Hou Jason K, Kramer Jennifer R, Richardson Peter, Sansgiry Shubhada, El-Serag Hashem B
*Center for Innovations in Quality, Effectiveness and Safety (IQuESt), Michael E. DeBakey Veterans Affairs Medical Center, Houston, Texas; †Department of Medicine, Baylor College of Medicine, Houston, Texas; and ‡South Central Mental Illness Research Education and Clinical Center (MIRECC), Houston, Texas.
Inflamm Bowel Dis. 2017 Feb;23(2):254-260. doi: 10.1097/MIB.0000000000001003.
Tumor necrosis factor antagonists (anti-TNFs) are effective in treating inflammatory bowel disease (IBD) but may cause reactivation of tuberculosis (TB). TB screening rates and related outcomes are not well described among patients with IBD. This study aims to evaluate the prevalence and determinants of TB screening before anti-TNF initiation and related outcomes among patients with IBD.
We identified patients with IBD with filled prescriptions for anti-TNFs using the National Veterans Affairs administrative data sets. Determinants of TB screening were identified by univariate and multivariate analyses. Patients with TB reactivation were identified by ICD9 codes or prescriptions for isoniazid, and confirmed by chart review.
A total of 3357 patients with IBD were identified with filled anti-TNF prescriptions. Approximately 72% to 86% of patients received TB screening. In multivariate analyses, patients in rural areas were less likely to be screened for TB compared with those in urban areas (odds ratio 0.72, 95% confidence ratio 0.54-0.95). Patients who received care at academically affiliated facilities were more likely to have received screening for TB (odds ratio 1.49, 95% confidence ratio 1.31-1.95). In 7210 patient-years of follow-up on anti-TNF, TB reactivation was confirmed in 2 patients, both of whom had a history and treatment of latent TB before anti-TNF initiation.

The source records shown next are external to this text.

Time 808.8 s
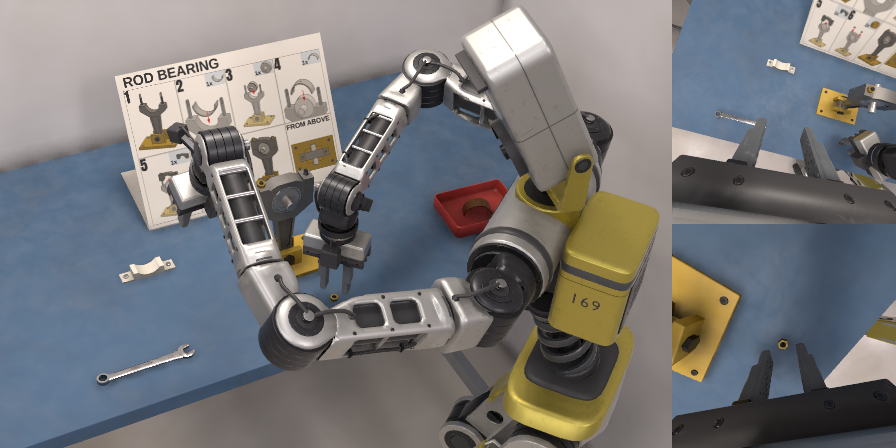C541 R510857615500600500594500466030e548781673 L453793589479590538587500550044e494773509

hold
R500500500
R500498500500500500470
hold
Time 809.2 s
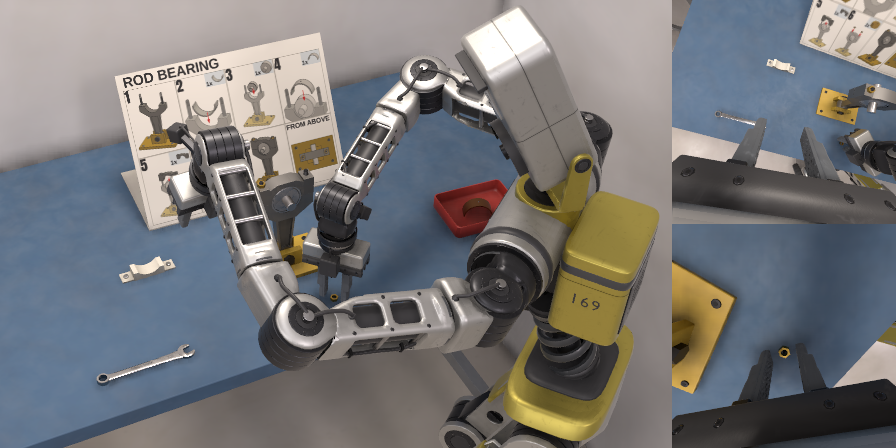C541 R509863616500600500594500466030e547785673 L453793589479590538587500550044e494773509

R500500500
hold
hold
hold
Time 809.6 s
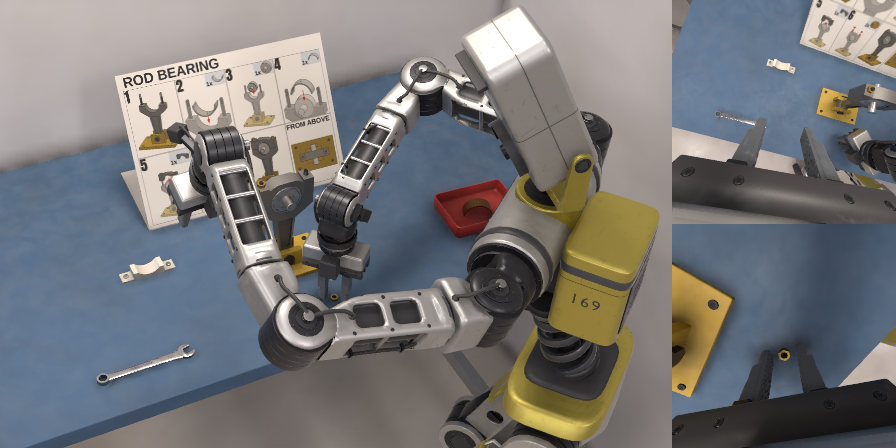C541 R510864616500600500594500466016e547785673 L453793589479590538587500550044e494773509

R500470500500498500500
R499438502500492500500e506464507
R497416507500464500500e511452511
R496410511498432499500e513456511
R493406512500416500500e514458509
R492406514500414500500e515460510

TB screening before anti-TNF is estimated to be between 72% and 86%. Receipt of care at urban, academic-affiliated, high-volume IBD facilities is associated with higher rates of screening. Reactivation of TB in a highly screened cohort is estimated to be 2.8 per 10,000 patient-years.
肿瘤坏死因子拮抗剂(抗 TNF)在治疗炎症性肠病(IBD)方面有效,但可能导致结核病(TB)复发。IBD 患者的 TB 筛查率及相关结果尚无充分描述。本研究旨在评估 IBD 患者在开始使用抗 TNF 之前的 TB 筛查患病率及决定因素以及相关结果。
我们使用国家退伍军人事务管理数据集识别出有抗 TNF 处方的 IBD 患者。通过单因素和多因素分析确定 TB 筛查的决定因素。通过 ICD9 编码或异烟肼处方识别出 TB 复发患者,并通过病历审查进行确认。
共识别出 3357 例有抗 TNF 处方的 IBD 患者。约 72%至 86%的患者接受了 TB 筛查。在多因素分析中,与城市地区患者相比,农村地区患者接受 TB 筛查的可能性较小(比值比 0.72,95%置信比 0.54 - 0.95)。在学术附属机构接受治疗的患者接受 TB 筛查的可能性更大(比值比 1.49,95%置信比 1.31 - 1.95)。在对 7210 患者年的抗 TNF 随访中,2 例患者被确诊为 TB 复发,这 2 例患者在开始使用抗 TNF 之前均有潜伏性 TB 的病史和治疗史。
抗 TNF 治疗前的 TB 筛查率估计在 72%至 86%之间。在城市、学术附属、大量 IBD 患者就诊的机构接受治疗与更高的筛查率相关。在经过高度筛查的队列中,TB 复发率估计为每 10000 患者年 2.8 例。